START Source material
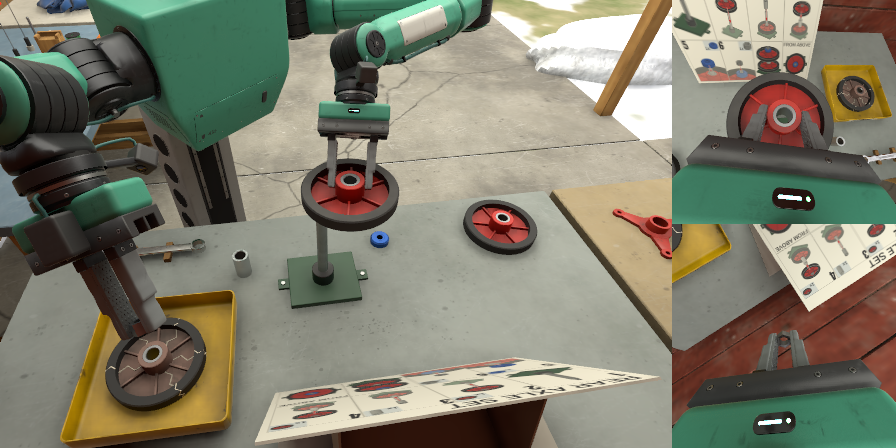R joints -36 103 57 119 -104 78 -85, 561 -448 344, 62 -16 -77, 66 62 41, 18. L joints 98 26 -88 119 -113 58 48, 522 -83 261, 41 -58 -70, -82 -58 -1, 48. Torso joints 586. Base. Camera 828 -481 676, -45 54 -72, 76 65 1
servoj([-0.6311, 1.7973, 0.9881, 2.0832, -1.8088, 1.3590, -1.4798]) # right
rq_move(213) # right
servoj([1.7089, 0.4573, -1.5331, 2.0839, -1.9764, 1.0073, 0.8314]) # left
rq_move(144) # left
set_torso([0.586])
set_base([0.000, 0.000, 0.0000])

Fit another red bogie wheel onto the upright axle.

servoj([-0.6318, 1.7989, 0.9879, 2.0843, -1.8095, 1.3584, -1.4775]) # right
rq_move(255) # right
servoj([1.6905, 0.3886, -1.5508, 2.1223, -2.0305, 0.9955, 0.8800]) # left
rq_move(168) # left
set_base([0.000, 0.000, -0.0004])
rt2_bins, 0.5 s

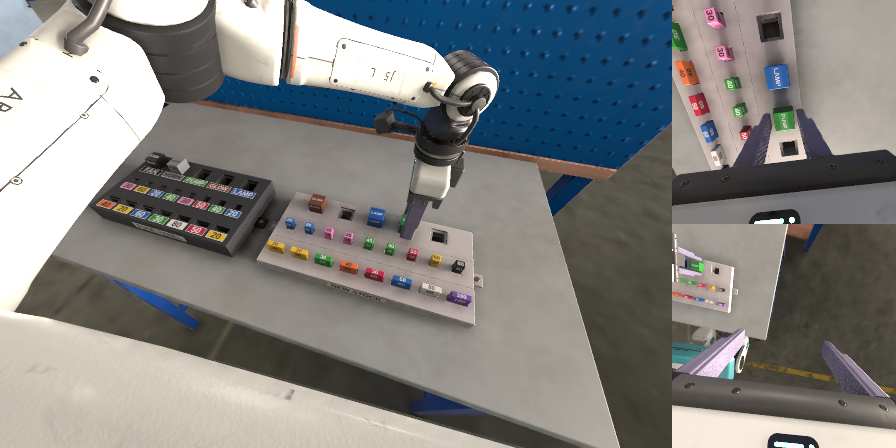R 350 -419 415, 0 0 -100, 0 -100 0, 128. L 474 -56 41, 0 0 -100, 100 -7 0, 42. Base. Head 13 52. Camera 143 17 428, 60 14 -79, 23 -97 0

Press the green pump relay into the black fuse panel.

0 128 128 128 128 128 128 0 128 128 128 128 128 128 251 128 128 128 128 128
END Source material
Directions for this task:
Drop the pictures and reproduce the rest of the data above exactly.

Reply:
R joints -36 103 57 119 -104 78 -85, 561 -448 344, 62 -16 -77, 66 62 41, 18. L joints 98 26 -88 119 -113 58 48, 522 -83 261, 41 -58 -70, -82 -58 -1, 48. Torso joints 586. Base. Camera 828 -481 676, -45 54 -72, 76 65 1
servoj([-0.6311, 1.7973, 0.9881, 2.0832, -1.8088, 1.3590, -1.4798]) # right
rq_move(213) # right
servoj([1.7089, 0.4573, -1.5331, 2.0839, -1.9764, 1.0073, 0.8314]) # left
rq_move(144) # left
set_torso([0.586])
set_base([0.000, 0.000, 0.0000])

Fit another red bogie wheel onto the upright axle.

servoj([-0.6318, 1.7989, 0.9879, 2.0843, -1.8095, 1.3584, -1.4775]) # right
rq_move(255) # right
servoj([1.6905, 0.3886, -1.5508, 2.1223, -2.0305, 0.9955, 0.8800]) # left
rq_move(168) # left
set_base([0.000, 0.000, -0.0004])
rt2_bins, 0.5 s

R 350 -419 415, 0 0 -100, 0 -100 0, 128. L 474 -56 41, 0 0 -100, 100 -7 0, 42. Base. Head 13 52. Camera 143 17 428, 60 14 -79, 23 -97 0

Press the green pump relay into the black fuse panel.

0 128 128 128 128 128 128 0 128 128 128 128 128 128 251 128 128 128 128 128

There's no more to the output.